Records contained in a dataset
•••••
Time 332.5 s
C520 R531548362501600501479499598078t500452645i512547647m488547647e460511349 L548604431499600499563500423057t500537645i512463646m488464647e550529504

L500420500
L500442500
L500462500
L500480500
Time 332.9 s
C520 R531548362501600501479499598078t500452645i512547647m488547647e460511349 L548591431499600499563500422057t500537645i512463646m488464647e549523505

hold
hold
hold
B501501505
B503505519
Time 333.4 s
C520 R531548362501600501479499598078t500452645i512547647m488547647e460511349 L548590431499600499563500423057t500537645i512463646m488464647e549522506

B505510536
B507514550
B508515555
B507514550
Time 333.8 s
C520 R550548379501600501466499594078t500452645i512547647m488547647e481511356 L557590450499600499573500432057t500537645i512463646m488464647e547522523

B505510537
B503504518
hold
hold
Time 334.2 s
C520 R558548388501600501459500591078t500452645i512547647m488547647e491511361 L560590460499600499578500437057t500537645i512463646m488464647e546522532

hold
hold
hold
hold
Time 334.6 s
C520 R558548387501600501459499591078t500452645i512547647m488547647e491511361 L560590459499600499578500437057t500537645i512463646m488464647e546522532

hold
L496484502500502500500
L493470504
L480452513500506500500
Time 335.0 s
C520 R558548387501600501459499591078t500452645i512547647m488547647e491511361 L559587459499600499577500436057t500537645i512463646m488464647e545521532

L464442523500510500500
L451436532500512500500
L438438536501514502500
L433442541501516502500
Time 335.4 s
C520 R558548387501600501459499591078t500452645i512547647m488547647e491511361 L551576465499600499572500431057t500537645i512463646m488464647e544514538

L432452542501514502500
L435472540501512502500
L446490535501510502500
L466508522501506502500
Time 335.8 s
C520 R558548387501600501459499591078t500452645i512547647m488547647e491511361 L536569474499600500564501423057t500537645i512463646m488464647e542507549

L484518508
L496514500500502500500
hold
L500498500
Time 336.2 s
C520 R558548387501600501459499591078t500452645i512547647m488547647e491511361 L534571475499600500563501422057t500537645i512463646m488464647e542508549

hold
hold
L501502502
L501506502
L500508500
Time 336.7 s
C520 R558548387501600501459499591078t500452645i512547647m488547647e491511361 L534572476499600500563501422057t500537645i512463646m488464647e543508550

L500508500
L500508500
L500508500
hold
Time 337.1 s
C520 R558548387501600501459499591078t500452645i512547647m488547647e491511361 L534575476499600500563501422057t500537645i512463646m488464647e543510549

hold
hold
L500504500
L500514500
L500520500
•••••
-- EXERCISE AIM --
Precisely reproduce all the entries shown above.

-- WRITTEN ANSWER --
Time 332.5 s
C520 R531548362501600501479499598078t500452645i512547647m488547647e460511349 L548604431499600499563500423057t500537645i512463646m488464647e550529504

L500420500
L500442500
L500462500
L500480500
Time 332.9 s
C520 R531548362501600501479499598078t500452645i512547647m488547647e460511349 L548591431499600499563500422057t500537645i512463646m488464647e549523505

hold
hold
hold
B501501505
B503505519
Time 333.4 s
C520 R531548362501600501479499598078t500452645i512547647m488547647e460511349 L548590431499600499563500423057t500537645i512463646m488464647e549522506

B505510536
B507514550
B508515555
B507514550
Time 333.8 s
C520 R550548379501600501466499594078t500452645i512547647m488547647e481511356 L557590450499600499573500432057t500537645i512463646m488464647e547522523

B505510537
B503504518
hold
hold
Time 334.2 s
C520 R558548388501600501459500591078t500452645i512547647m488547647e491511361 L560590460499600499578500437057t500537645i512463646m488464647e546522532

hold
hold
hold
hold
Time 334.6 s
C520 R558548387501600501459499591078t500452645i512547647m488547647e491511361 L560590459499600499578500437057t500537645i512463646m488464647e546522532

hold
L496484502500502500500
L493470504
L480452513500506500500
Time 335.0 s
C520 R558548387501600501459499591078t500452645i512547647m488547647e491511361 L559587459499600499577500436057t500537645i512463646m488464647e545521532

L464442523500510500500
L451436532500512500500
L438438536501514502500
L433442541501516502500
Time 335.4 s
C520 R558548387501600501459499591078t500452645i512547647m488547647e491511361 L551576465499600499572500431057t500537645i512463646m488464647e544514538

L432452542501514502500
L435472540501512502500
L446490535501510502500
L466508522501506502500
Time 335.8 s
C520 R558548387501600501459499591078t500452645i512547647m488547647e491511361 L536569474499600500564501423057t500537645i512463646m488464647e542507549

L484518508
L496514500500502500500
hold
L500498500
Time 336.2 s
C520 R558548387501600501459499591078t500452645i512547647m488547647e491511361 L534571475499600500563501422057t500537645i512463646m488464647e542508549

hold
hold
L501502502
L501506502
L500508500
Time 336.7 s
C520 R558548387501600501459499591078t500452645i512547647m488547647e491511361 L534572476499600500563501422057t500537645i512463646m488464647e543508550

L500508500
L500508500
L500508500
hold
Time 337.1 s
C520 R558548387501600501459499591078t500452645i512547647m488547647e491511361 L534575476499600500563501422057t500537645i512463646m488464647e543510549

hold
hold
L500504500
L500514500
L500520500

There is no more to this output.